Interval List Intersections
May 23, 2020
Introduction
Given two lists of closed intervals, each list of intervals is pairwise disjoint and in sorted order.
Return the intersection of these two interval lists.
(Formally, a closed interval a, b denotes the set of real numbers x with a <= x <= b. The intersection of two closed intervals is a set of real numbers that is either empty, or can be represented as a closed interval.
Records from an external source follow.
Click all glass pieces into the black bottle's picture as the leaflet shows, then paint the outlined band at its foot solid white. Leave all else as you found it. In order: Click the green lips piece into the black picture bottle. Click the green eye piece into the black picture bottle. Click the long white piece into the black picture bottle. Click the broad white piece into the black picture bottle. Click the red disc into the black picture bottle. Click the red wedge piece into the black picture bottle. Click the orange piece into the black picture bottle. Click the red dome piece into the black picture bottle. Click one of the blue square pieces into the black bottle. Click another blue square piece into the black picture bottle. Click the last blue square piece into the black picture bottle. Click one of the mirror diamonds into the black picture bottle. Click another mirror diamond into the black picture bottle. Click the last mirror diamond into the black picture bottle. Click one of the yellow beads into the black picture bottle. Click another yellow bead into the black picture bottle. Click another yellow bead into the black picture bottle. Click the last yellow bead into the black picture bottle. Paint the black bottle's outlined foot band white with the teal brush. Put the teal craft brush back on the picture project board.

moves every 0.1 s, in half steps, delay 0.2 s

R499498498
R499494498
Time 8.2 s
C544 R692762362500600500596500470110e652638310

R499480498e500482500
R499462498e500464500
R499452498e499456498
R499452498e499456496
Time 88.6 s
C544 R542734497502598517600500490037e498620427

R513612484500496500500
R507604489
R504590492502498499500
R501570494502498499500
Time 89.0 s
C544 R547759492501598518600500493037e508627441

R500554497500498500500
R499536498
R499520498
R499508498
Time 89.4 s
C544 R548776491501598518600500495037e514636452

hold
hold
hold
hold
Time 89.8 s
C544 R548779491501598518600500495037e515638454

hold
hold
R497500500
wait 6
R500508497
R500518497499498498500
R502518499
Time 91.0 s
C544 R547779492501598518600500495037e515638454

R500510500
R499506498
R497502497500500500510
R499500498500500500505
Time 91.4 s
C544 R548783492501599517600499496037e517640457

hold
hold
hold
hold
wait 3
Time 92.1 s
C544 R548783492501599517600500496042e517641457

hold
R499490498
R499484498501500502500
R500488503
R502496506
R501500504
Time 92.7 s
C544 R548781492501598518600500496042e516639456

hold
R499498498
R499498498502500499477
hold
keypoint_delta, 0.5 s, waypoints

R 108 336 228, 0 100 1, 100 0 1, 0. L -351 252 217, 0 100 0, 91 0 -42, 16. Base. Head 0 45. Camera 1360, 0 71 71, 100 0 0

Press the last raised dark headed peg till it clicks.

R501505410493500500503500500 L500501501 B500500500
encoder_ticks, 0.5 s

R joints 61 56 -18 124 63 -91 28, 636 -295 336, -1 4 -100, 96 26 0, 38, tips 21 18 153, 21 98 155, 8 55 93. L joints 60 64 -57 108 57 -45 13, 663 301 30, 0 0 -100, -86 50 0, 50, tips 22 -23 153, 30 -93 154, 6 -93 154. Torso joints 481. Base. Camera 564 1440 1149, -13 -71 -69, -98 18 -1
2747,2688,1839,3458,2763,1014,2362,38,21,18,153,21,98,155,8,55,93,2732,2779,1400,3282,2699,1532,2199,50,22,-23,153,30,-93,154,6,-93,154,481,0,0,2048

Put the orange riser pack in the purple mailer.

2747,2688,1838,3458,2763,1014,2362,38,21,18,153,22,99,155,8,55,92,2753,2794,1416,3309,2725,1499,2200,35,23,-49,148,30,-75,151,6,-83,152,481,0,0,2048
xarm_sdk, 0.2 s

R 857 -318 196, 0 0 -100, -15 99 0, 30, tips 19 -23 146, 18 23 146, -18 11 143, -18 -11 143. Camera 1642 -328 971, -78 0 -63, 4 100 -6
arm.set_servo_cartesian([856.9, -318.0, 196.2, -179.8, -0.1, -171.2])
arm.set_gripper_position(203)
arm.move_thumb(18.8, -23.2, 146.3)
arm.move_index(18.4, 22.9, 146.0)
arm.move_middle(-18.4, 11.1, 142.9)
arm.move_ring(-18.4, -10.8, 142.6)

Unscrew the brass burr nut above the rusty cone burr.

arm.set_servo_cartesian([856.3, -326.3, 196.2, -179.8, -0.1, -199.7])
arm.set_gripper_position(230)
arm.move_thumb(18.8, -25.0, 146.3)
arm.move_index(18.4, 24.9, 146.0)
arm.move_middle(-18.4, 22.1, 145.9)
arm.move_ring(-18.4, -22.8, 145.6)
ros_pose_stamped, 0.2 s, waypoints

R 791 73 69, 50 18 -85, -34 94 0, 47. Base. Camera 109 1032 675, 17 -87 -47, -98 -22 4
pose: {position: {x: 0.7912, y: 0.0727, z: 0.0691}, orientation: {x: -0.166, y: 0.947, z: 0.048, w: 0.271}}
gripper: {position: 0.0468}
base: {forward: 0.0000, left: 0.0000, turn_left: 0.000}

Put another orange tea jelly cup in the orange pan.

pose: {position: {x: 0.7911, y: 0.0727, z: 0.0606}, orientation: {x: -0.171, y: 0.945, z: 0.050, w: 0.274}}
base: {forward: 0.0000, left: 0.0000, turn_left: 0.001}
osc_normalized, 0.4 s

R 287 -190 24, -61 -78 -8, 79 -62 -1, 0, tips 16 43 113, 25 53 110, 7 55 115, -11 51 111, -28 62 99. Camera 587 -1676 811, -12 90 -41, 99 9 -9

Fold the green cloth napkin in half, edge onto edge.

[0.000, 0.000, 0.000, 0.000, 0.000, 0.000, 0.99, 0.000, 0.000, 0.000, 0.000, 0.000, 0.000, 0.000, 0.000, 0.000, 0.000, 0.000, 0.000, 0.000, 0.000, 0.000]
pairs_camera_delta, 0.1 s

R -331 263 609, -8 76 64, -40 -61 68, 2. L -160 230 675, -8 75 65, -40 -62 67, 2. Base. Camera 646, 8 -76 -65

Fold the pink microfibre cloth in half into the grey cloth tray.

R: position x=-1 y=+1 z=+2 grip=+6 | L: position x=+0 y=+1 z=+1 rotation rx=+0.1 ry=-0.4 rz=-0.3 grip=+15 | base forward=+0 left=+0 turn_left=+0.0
For example, the intersection of [1, 3] and [2, 4] is [2, 3].)
Example 1:
Input: A = [[0,2],[5,10],[13,23],[24,25]], B = [[1,5],[8,12],[15,24],[25,26]]
Output: [[1,2],[5,5],[8,10],[15,23],[24,24],[25,25]]
Reminder: The inputs and the desired output are lists of Interval objects, and not arrays or lists.Note:
0 <= A.length < 1000
0 <= B.length < 1000
0 <= A[i].start, A[i].end, B[i].start, B[i].end < 10^9
NOTE: input types have been changed on April 15, 2019. Please reset to default code definition to get new method signature.Solution
Let’s do merge of two sorted arrays, keeping in mind about intervals and use min and max methods to test them.
func intervalIntersection(A [][]int, B [][]int) [][]int {
var out [][]int
for i, j := 0, 0; i < len(A) && j < len(B); {
x := max(A[i][0], B[j][0])
y := min(A[i][1], B[j][1])
if x <= y {
out = append(out, []int { x, y })
}
if A[i][1] <= y {
i++
} else if A[i][0] <= y {
A[i][0] = y+1
}
if B[j][1] <= y {
j++
} else if B[j][0] <= y {
B[j][0] = y+1
}
}
return out
}
func max(a, b int) int {
if a > b {
return a
}
return b
}
func min(a, b int) int {
if a < b {
return a
}
return b
}Performance of this solution
Runtime: 20 ms
Memory Usage: 6.3 MB